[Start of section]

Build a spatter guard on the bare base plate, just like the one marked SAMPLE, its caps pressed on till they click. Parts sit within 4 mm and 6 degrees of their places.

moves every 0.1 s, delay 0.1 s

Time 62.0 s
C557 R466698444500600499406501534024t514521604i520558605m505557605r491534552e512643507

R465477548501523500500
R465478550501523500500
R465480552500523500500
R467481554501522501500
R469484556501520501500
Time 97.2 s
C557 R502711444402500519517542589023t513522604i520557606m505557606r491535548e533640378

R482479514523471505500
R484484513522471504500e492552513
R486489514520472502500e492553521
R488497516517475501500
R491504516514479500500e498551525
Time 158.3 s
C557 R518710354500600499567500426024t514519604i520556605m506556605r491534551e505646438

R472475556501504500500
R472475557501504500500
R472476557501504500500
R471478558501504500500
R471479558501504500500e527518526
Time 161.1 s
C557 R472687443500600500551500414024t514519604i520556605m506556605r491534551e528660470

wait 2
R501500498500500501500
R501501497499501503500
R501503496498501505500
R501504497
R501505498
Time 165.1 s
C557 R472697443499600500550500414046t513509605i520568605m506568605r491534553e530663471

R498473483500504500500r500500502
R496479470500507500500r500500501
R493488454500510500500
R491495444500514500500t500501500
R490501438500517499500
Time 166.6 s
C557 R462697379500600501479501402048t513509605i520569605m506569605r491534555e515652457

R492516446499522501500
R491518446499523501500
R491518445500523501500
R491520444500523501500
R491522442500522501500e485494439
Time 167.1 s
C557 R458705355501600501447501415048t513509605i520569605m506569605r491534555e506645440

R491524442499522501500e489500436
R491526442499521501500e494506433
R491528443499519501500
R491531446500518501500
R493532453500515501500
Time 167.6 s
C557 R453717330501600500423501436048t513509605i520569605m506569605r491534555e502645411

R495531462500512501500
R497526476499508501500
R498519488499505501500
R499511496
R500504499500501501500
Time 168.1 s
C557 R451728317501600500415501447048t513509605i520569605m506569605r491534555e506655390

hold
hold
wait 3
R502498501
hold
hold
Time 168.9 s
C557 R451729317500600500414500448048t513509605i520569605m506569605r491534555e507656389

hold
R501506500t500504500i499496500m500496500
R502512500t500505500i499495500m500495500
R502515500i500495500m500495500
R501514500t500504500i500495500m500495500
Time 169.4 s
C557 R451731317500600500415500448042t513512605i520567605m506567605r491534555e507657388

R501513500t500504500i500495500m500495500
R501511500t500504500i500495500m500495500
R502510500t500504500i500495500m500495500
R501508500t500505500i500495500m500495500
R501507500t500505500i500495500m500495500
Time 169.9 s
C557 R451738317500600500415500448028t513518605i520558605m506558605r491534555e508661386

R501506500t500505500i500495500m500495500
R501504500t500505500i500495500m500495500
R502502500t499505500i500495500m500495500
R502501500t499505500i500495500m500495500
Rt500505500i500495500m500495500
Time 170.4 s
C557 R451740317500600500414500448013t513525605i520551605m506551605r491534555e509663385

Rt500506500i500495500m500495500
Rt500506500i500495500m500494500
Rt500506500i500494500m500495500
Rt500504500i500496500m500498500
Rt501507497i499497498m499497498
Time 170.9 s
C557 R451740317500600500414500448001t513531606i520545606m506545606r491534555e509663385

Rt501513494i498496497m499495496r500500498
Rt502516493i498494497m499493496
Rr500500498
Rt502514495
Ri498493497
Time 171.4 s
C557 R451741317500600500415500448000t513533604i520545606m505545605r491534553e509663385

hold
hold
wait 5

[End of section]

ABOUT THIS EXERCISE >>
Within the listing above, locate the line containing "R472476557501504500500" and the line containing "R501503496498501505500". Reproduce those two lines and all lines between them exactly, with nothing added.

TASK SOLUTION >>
R472476557501504500500
R471478558501504500500
R471479558501504500500e527518526
Time 161.1 s
C557 R472687443500600500551500414024t514519604i520556605m506556605r491534551e528660470

wait 2
R501500498500500501500
R501501497499501503500
R501503496498501505500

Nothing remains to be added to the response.